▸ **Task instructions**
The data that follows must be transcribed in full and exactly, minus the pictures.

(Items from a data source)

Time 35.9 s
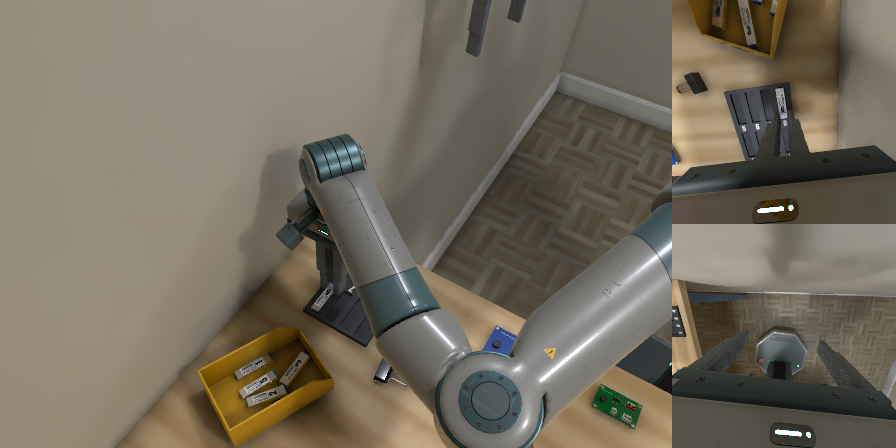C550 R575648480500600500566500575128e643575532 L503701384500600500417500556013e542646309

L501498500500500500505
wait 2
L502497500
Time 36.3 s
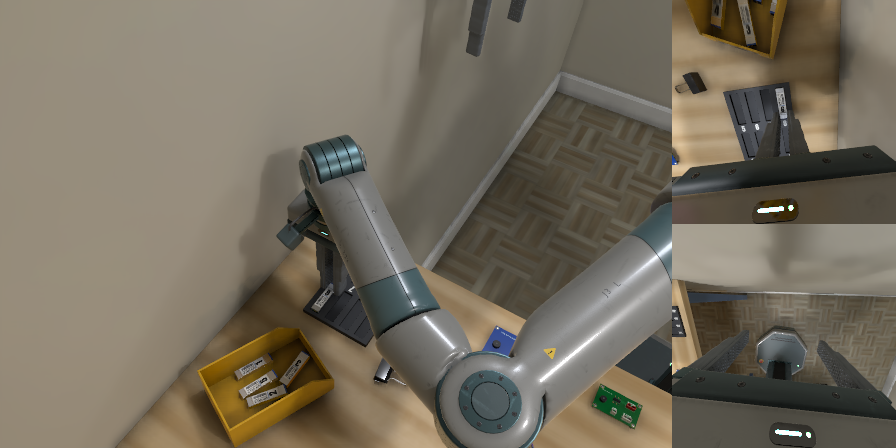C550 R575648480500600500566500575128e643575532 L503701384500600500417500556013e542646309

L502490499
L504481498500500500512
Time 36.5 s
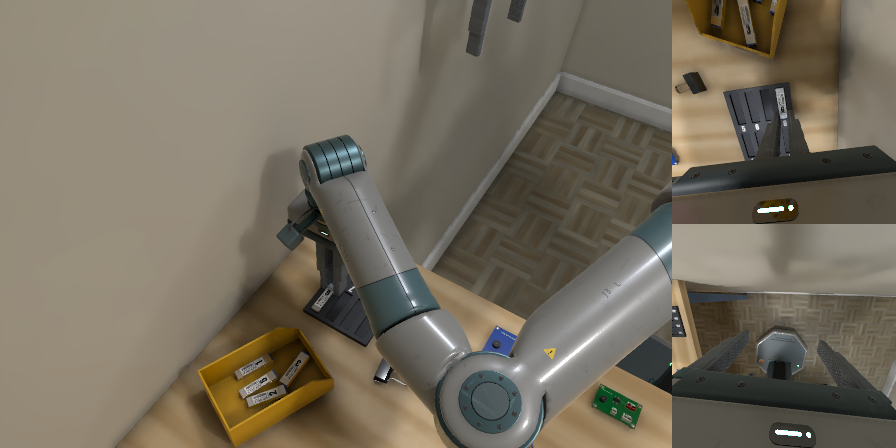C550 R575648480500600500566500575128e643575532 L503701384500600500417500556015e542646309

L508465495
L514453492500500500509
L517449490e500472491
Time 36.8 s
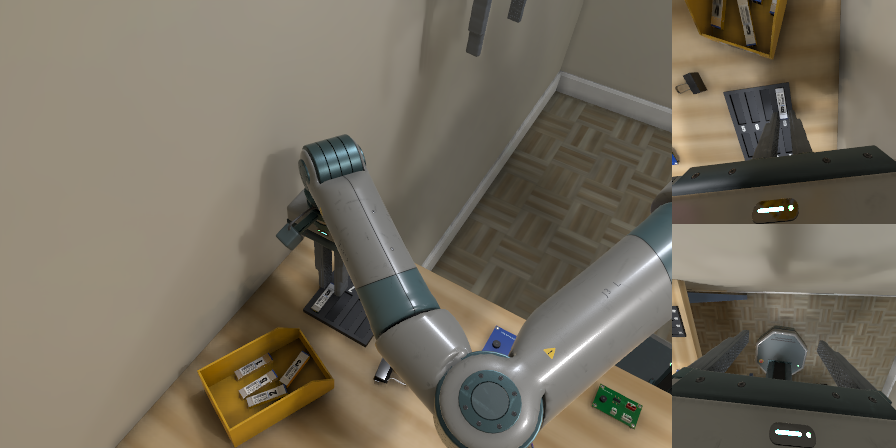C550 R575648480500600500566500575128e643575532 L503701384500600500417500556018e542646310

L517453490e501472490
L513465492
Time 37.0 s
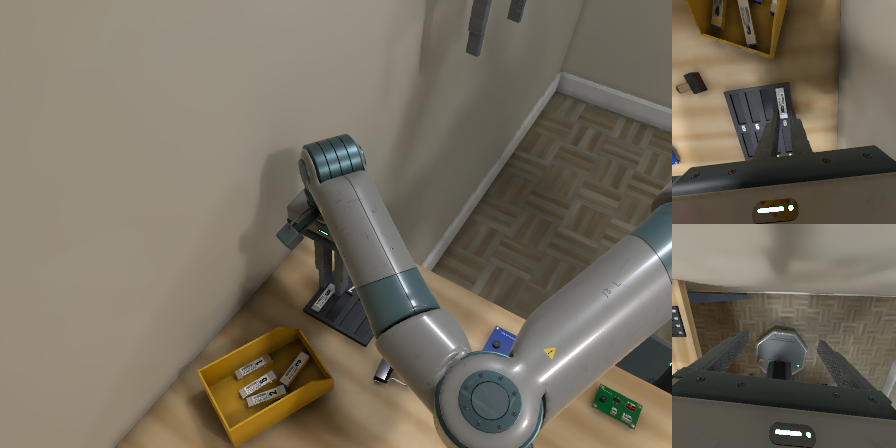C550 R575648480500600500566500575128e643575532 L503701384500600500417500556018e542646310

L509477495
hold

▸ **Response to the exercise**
Time 35.9 s
C550 R575648480500600500566500575128e643575532 L503701384500600500417500556013e542646309

L501498500500500500505
wait 2
L502497500
Time 36.3 s
C550 R575648480500600500566500575128e643575532 L503701384500600500417500556013e542646309

L502490499
L504481498500500500512
Time 36.5 s
C550 R575648480500600500566500575128e643575532 L503701384500600500417500556015e542646309

L508465495
L514453492500500500509
L517449490e500472491
Time 36.8 s
C550 R575648480500600500566500575128e643575532 L503701384500600500417500556018e542646310

L517453490e501472490
L513465492
Time 37.0 s
C550 R575648480500600500566500575128e643575532 L503701384500600500417500556018e542646310

L509477495
hold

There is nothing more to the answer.